Jones was maniacally obsessive about hanging on to little John Stoen. Keeping custody of the boy was a way to continue control over Tim Stoen, ensuring that the high-level defector kept silent about Temple secrets. The long-running furor over the case was also a way for Jones to keep his followers in a constant state of fear and embattlement, always on the lookout for helicopters carrying US agents or Guyanese soldiers who might swoop down on them to seize the boy and destroy their last refuge.

As he whipped his followers into frenzies of fear, Jones called on fellow revolutionaries back home to demonstrate their support. Radical celebrity Angela Davis — a charismatic Marxist scholar who had been tried and acquitted of aiding Jonathan Jackson in his doomed attempt to free his brother George — was a diehard Temple defender. She sent heartfelt greetings by radio to the emotionally wrung out community, her voice booming out to a Temple assembly over loudspeakers. “I know you're in a very difficult situation right now, and there is a conspiracy,” Davis declared. “A very profound conspiracy designed to destroy the contributions which you have made to the struggle.” But Davis assured her “brothers and sisters” in the Temple that “we will do everything in our power to ensure your safety.”

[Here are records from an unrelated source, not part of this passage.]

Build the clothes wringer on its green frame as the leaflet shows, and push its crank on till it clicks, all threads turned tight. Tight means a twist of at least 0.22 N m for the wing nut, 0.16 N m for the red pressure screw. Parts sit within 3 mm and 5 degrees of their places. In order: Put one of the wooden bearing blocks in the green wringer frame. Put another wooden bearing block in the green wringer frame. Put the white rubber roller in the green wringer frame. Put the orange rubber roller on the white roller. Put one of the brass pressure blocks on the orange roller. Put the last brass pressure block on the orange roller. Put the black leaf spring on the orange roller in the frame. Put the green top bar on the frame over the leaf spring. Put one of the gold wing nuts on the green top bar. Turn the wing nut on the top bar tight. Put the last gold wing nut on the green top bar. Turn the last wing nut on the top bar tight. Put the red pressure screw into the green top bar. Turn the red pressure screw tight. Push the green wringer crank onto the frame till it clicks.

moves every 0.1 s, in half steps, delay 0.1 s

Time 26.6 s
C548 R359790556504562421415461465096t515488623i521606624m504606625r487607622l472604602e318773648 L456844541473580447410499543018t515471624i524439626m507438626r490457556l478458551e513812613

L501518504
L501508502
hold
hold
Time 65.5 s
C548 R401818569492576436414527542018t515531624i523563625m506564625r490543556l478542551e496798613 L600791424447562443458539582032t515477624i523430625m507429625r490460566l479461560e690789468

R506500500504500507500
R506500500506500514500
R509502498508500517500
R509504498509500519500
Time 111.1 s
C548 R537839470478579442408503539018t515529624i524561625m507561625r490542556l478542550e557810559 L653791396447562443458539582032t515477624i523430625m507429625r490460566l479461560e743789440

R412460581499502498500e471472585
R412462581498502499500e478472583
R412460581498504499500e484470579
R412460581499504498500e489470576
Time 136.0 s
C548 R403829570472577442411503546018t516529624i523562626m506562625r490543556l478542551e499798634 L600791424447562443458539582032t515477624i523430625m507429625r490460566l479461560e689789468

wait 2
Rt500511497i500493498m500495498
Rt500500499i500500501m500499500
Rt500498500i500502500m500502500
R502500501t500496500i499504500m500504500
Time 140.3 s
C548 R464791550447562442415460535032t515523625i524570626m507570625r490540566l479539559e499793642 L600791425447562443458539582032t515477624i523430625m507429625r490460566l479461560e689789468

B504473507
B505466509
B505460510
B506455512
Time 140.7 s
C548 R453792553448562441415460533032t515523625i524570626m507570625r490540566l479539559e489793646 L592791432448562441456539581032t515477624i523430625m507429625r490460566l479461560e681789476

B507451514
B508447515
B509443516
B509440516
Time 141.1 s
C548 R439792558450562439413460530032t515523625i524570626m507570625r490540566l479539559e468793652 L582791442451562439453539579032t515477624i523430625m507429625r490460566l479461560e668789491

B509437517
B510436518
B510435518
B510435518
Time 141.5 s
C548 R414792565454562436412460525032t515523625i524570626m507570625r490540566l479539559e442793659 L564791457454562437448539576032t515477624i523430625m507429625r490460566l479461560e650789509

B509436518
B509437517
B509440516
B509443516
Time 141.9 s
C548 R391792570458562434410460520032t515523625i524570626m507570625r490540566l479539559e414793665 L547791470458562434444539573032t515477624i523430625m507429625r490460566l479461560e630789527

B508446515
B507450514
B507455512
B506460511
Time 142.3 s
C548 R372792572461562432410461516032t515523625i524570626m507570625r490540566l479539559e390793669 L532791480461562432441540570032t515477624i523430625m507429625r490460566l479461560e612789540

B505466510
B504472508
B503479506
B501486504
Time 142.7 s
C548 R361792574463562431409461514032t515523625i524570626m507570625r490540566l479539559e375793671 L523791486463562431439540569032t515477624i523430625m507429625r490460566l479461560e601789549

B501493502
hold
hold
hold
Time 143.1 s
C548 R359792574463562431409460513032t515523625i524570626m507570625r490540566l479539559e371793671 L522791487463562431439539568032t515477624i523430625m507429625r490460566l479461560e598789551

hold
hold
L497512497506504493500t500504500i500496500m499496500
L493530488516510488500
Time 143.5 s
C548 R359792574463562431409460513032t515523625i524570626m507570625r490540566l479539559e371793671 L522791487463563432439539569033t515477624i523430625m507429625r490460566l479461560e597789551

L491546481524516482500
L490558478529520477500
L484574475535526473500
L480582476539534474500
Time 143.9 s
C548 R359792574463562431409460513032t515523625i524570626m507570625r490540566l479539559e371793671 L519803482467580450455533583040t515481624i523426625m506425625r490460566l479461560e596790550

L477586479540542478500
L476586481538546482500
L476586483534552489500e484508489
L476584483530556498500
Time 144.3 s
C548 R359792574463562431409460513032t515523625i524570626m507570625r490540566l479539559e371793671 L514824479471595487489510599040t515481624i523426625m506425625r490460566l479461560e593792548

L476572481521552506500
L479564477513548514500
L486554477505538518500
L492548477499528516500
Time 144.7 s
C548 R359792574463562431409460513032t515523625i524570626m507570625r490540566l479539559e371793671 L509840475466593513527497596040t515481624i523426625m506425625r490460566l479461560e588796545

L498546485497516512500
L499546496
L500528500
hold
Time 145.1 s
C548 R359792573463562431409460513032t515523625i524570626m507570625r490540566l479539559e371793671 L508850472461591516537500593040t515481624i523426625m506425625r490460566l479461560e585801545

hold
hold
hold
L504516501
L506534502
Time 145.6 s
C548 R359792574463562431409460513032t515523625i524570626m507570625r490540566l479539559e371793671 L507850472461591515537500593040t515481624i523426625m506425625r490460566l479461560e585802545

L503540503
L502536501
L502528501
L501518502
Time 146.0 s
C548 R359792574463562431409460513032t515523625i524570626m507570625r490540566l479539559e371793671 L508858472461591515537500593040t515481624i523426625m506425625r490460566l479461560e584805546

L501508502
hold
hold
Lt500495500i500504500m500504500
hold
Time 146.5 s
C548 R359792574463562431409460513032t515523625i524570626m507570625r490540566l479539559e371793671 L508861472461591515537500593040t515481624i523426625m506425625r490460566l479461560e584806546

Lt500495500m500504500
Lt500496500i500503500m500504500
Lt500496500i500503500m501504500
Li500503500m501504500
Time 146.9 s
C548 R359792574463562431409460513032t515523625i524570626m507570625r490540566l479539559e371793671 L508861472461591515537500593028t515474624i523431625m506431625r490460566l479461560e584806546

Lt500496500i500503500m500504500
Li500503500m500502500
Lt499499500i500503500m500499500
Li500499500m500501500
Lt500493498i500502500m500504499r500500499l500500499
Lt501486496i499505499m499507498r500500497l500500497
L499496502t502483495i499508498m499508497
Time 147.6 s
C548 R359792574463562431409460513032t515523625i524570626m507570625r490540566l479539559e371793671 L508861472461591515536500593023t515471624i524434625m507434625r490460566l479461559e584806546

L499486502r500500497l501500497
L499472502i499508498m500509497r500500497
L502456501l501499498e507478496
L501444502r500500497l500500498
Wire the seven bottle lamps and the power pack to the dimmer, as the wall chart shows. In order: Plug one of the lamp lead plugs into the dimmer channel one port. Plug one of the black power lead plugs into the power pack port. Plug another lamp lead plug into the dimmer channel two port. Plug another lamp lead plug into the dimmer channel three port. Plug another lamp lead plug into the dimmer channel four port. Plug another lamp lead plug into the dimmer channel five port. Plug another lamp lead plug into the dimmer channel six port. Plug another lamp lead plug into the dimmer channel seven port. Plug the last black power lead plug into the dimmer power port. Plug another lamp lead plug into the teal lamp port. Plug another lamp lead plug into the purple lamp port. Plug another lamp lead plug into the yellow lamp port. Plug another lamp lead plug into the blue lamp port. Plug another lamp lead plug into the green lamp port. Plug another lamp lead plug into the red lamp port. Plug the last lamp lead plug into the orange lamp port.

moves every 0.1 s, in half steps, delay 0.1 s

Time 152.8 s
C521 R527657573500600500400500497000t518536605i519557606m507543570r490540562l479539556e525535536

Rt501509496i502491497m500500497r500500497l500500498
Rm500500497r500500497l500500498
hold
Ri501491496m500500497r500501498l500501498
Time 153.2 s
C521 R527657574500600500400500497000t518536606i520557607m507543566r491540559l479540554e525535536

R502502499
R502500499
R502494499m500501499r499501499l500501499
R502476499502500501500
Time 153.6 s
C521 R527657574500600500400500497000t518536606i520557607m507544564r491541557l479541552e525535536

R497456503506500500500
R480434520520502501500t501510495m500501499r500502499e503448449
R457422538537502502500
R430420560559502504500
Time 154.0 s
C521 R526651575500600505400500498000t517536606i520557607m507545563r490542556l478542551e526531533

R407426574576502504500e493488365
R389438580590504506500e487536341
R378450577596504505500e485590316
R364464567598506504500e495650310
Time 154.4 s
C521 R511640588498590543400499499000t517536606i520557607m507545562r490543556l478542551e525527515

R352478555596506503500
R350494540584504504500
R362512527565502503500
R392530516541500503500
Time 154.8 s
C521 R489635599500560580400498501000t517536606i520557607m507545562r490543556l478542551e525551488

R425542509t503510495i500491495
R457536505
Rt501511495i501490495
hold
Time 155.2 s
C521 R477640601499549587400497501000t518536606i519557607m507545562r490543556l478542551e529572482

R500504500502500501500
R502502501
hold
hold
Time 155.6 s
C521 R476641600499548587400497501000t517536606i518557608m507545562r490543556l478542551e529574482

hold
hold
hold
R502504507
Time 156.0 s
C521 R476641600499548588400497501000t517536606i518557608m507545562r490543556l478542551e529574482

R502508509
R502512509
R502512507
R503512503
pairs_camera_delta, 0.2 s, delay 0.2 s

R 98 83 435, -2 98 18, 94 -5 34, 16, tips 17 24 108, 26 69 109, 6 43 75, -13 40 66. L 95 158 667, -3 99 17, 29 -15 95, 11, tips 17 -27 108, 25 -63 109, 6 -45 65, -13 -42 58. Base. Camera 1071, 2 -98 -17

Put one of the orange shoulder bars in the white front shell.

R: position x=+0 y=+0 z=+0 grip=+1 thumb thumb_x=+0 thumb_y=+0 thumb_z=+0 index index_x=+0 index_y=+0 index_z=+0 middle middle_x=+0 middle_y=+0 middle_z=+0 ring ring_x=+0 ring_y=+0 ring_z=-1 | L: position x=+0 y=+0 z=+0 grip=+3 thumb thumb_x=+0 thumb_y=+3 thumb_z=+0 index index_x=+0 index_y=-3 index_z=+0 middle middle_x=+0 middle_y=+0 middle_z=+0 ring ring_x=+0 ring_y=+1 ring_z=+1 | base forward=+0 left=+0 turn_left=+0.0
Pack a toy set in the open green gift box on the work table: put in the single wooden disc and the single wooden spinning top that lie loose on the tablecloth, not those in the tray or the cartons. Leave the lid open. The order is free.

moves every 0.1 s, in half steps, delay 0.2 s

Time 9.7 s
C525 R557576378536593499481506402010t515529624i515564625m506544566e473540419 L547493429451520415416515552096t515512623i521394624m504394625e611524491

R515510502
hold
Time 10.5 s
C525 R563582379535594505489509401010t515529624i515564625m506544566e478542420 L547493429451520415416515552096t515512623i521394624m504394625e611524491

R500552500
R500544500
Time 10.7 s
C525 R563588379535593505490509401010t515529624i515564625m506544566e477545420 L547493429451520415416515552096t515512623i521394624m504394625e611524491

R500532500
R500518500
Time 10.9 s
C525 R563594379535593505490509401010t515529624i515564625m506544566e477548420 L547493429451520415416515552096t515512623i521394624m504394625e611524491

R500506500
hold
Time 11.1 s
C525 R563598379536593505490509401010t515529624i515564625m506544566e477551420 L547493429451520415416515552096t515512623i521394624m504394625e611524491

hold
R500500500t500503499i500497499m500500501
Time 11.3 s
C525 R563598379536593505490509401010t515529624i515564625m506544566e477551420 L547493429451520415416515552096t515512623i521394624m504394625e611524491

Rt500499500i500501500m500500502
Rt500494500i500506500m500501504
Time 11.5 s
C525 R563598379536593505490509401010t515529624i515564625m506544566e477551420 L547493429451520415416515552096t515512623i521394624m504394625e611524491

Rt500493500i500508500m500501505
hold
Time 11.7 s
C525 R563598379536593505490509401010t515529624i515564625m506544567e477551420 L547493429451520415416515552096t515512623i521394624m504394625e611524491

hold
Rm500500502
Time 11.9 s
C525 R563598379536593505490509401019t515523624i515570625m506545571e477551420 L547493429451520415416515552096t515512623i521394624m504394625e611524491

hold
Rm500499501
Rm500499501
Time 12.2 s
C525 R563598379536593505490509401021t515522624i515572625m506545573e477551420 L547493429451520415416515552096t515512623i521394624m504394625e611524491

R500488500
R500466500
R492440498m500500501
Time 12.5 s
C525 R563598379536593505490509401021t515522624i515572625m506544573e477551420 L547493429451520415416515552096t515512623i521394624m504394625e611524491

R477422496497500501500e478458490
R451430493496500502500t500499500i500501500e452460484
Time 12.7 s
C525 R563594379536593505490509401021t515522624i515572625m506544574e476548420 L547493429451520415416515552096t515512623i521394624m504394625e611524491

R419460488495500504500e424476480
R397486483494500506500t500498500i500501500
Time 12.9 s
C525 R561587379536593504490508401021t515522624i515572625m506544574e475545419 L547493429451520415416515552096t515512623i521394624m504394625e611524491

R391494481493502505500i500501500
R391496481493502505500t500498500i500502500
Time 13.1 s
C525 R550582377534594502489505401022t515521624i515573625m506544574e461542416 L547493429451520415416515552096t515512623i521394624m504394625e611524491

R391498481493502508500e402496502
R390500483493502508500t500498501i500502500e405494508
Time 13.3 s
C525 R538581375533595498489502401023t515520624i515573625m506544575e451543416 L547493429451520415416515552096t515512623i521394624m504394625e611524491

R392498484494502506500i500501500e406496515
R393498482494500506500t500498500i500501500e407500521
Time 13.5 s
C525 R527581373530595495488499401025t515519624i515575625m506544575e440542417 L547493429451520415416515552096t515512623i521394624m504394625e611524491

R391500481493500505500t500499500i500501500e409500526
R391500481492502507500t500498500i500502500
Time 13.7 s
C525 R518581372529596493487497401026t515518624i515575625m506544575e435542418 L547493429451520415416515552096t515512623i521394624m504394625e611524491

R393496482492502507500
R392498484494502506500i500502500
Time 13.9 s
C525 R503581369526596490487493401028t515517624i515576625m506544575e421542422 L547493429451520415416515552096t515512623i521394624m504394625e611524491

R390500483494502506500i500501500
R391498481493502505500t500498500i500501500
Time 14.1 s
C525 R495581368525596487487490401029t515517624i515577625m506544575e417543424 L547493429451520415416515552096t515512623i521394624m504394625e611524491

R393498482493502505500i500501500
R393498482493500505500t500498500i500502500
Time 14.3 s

The Temple assembly also heard Huey Newton via a crackling phone patch from Cuba, where the Black Panthers leader was in exile: “I want the Guyanese government to know that you are not to be messed around with. Keep strong and we are pulling for you.”

Longtime Black Panther attorney Charles Garry, a lion of the Bay Area left, agreed to represent Jones in his legal battles. Garry became an aggressive mouthpiece for the Temple back in the United States, telling the press, “there is a conspiracy by government agencies to destroy the People's Temple.” Garry began to question Jones's mental stability, but he kept his doubts to himself. After visiting Jonestown in October 1977, the radical lawyer announced, “I have seen paradise.”


In reality, the Jonestown “Paradise” was a nightmarish Third World police state. Everyone but the youngest and oldest were forced to work like mules from dawn to dusk in the sweltering fields, scratching out a living from the wild jungle terrain. Chronically short of food, residents struggled to keep their weight up with starchy meals like cassava bread drenched in brown syrup and rice soaked with gravy. Families and lovers were forced to live apart, relatives were pitted against one another, neighbors were ordered to inform on each other.

After dinner, the exhausted community was forced to assemble for interminable “emergency meetings” and listen to Jones's increasingly mad ravings late into the night. Punishment was swift for those who nodded off. One evening a 60-year-old father of five named Charlie, worn out from fieldwork, slumped to the ground. An incensed Jones commanded Charlie's son to wrap a boa constrictor around his father's neck, releasing him only after the poor man's face was turning red and he had humiliated himself by pissing his pants.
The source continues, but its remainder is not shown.